Pipelines with shortages had been bidding up the price of Canadian imports – which were not price-controlled – even before the passage of the NGPA. But the NGPA simply locked in the process.
In 1974, the Canadian government, alarmed over the US bidding up of prices for Canadian consumers, established export price controls through a single border price for all exports. Then in 1975, it established price controls for its own domestic oil and gas supplies through the Petroleum Administration Act. Gas prices for Canadian supplies were tied to a netback from price-controlled crude oil in Toronto. But the export price was much higher. Between 1975 and 1980, Canada set the export border price unilaterally.

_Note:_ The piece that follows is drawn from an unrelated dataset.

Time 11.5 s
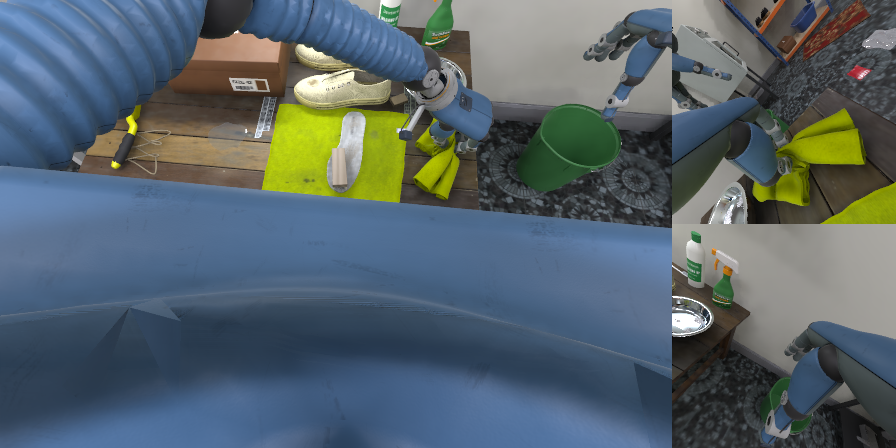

In 1977, when the Canadian border price was $2.16/MMBtu, Pemex in Mexico negotiated a contract with several US pipelines for Mexican imports at a price of $2.60/MMBtu. The US Administration, alarmed that this contract would set a precedent for a Canadian price increase, disallowed the import contract. Nevertheless, prices continued to strengthen so that by late 1980, when the Canadian domestic price formula provided a wellhead price of $2.60/MMBtu, the single border price for exports to the US had increased to $4.47/MMBtu. In 1980, the US and Canada negotiated the
‘Duncan-Lalonde Agreement’ that provided a mutually-acceptable set of pricing rules.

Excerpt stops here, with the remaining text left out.